Among the countless adventures of the war cameramen, the exploit of Larry Darmour, in the Signal Corps photographic service, was unique. Darmour had served his film novitiate on the Gaumont Mutual Weekly, under the editorship of Pell Mitchell, who assigned the youth to the Ford “peace ship” excursion.

Darmour’s next approach to Germany was in uniform via Château Thierry. He arrived on the eve of the famous advance. He strolled about to look over locations and completely lost track of the war. Darkness came on, and Darmour hesitated to blunder about lest he step on the war in the night. He rolled up in a shell hole and took a nap.

The most eventful morning of the war was announced by an exchange of barrages. Darmour awoke to find that he had been first over the top by several hours. He was in the middle of "No Man’s Land" between the Lines. The American barrage and the German counter barrage swept over him. Darmour stayed by his shell hole and escaped unharmed. He returned from the war with an impression that its perils had been slightly exaggerated.

The war brought Sarah Bernhardt’s last screen appearance in ’Mothers of France’ circulated in America in 1917. In this picture, Bernhard, crippled and enfeebled, a sad relic of herself as the personification of Gallic emotion, sat through her scenes in a chair. Only five years before, this same Bernhardt in her ’Queen Elizabeth,’ imported by Adolph Zukor, started the rise of feature pictures and the re-formation of the entire industry.

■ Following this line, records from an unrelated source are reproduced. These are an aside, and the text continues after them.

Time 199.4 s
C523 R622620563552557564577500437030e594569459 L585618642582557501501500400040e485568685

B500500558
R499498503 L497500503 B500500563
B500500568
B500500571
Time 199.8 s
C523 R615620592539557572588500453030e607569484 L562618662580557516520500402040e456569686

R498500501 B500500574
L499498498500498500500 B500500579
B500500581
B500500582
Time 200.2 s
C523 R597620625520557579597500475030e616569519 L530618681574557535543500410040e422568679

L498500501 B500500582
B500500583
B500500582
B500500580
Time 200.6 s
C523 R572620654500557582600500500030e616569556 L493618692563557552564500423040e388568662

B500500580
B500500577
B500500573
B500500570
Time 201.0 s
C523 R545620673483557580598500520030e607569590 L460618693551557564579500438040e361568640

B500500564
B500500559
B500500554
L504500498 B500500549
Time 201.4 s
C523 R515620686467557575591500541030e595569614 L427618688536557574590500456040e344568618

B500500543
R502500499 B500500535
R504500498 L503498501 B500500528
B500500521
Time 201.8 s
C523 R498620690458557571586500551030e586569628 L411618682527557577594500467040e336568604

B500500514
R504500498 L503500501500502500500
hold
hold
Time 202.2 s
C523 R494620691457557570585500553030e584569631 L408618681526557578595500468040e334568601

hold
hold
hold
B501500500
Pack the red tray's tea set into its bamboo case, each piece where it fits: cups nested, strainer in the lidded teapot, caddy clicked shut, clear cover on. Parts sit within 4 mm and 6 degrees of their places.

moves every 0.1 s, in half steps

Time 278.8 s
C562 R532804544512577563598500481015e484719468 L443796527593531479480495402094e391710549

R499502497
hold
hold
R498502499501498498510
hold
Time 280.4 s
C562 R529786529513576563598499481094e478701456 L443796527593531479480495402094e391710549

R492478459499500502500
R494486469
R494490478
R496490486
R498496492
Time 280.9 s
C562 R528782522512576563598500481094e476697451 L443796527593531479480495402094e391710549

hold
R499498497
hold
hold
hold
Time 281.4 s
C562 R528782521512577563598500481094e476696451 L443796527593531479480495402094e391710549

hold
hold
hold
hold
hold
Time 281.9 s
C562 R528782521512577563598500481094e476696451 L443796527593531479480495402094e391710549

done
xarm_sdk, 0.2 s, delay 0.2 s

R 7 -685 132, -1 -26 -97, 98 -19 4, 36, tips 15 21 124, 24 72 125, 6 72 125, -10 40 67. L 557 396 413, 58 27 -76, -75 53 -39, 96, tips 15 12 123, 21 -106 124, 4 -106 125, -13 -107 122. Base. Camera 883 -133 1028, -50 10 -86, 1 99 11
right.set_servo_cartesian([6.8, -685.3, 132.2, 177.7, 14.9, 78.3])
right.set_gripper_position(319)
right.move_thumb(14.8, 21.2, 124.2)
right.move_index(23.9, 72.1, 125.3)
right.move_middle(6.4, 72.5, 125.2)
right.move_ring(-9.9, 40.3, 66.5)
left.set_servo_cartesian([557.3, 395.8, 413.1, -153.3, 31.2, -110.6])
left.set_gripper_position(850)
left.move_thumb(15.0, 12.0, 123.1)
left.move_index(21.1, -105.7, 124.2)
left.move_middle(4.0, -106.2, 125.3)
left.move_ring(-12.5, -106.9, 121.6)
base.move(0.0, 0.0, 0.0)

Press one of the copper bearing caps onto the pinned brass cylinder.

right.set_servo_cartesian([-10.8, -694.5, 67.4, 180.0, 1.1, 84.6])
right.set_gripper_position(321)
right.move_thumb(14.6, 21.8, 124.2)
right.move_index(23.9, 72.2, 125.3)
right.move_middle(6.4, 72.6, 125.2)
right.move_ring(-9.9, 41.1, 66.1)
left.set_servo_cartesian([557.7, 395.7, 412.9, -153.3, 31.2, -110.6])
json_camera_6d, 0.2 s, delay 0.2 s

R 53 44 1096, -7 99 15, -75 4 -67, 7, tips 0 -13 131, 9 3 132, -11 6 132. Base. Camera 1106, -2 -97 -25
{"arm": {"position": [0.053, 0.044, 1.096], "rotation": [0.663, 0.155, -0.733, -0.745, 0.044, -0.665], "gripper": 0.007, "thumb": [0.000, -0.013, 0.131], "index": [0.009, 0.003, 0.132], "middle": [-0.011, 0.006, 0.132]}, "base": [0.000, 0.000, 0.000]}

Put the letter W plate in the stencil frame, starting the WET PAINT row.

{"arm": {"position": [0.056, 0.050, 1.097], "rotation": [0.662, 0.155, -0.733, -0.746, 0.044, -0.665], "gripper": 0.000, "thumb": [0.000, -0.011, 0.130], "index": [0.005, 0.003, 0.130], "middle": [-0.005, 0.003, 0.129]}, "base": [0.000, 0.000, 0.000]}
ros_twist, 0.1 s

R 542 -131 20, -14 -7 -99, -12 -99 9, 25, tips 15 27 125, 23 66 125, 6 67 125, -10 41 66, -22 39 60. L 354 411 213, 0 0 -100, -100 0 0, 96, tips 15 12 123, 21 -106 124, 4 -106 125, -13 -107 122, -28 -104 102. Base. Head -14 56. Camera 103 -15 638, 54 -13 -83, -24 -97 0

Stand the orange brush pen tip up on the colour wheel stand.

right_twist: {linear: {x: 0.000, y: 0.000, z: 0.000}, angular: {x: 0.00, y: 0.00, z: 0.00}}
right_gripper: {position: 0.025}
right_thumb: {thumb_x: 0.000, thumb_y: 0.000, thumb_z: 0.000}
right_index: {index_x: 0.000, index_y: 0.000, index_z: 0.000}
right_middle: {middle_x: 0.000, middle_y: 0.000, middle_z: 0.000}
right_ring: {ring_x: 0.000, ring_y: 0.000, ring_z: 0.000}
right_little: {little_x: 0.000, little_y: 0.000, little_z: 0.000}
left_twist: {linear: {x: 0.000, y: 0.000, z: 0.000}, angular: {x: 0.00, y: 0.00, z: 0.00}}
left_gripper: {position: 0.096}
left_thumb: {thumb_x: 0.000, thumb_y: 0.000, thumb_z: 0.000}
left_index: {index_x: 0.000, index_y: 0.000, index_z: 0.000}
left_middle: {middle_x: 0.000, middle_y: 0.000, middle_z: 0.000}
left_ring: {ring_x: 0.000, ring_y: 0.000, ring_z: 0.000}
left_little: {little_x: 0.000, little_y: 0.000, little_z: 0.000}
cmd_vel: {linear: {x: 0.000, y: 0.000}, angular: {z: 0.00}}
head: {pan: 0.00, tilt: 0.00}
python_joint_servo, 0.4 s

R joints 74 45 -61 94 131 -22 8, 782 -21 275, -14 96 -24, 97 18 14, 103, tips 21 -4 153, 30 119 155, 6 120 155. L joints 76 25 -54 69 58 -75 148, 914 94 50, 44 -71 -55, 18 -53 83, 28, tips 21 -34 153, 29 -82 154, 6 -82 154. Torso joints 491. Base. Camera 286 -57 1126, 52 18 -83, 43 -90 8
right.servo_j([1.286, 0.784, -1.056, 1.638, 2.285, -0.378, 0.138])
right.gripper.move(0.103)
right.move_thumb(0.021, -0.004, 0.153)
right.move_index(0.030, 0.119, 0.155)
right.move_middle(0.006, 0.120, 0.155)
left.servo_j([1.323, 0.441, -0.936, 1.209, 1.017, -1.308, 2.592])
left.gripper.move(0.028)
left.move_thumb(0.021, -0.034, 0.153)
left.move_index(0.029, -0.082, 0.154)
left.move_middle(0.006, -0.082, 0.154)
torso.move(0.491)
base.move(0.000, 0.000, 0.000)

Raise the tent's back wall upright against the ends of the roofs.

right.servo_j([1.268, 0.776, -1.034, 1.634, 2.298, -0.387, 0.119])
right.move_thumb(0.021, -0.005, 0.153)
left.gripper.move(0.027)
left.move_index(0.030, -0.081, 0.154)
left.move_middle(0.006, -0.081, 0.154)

There was again a contact between the war and the motion picture in the use of stars to help sell the Liberty Loans. The Treasury Department sought the drawing power of many of the major personalities of the screen, including Pickford, Chaplin, and Fairbanks.

The stars made personal appearances at meetings and little trailer pictures of them were added to theatre programs. This activity established acquaintance between the stars and William G. McAdoo, Secretary of the Treasury, and his publicity engineer, Oscar Price.

There was a confab around Price’s big flat-top desk in the U. S. Treasury building in Washington one day. It reached the chatty stage:

“Why don’t you folks get together and distribute your own pictures—you are big enough to do that,” Price remarked. It was a passing thought—and a disturbing one. A new company and a great deal of complication were to come out of that.

The Treasury Department under Carter Glass, successor to McAdoo, with Frank Wilson in charge of its publicity drives, circulated a pictorial history of the war on the screen, under the title of ’The Price of Peace,’ selling the Victory Loan, the last installment on our debt to LaFayette.

Then Frank Wilson, grown accustomed to the dizzy altitude of big figures in the Treasury, went out to form a motion picture finance company.

   
Mary Pickford and Douglas Fairbanks promote aid to Belgium. Much success for Liberty Bonds as well as relief for Europe resulted from personal promotions by film stars.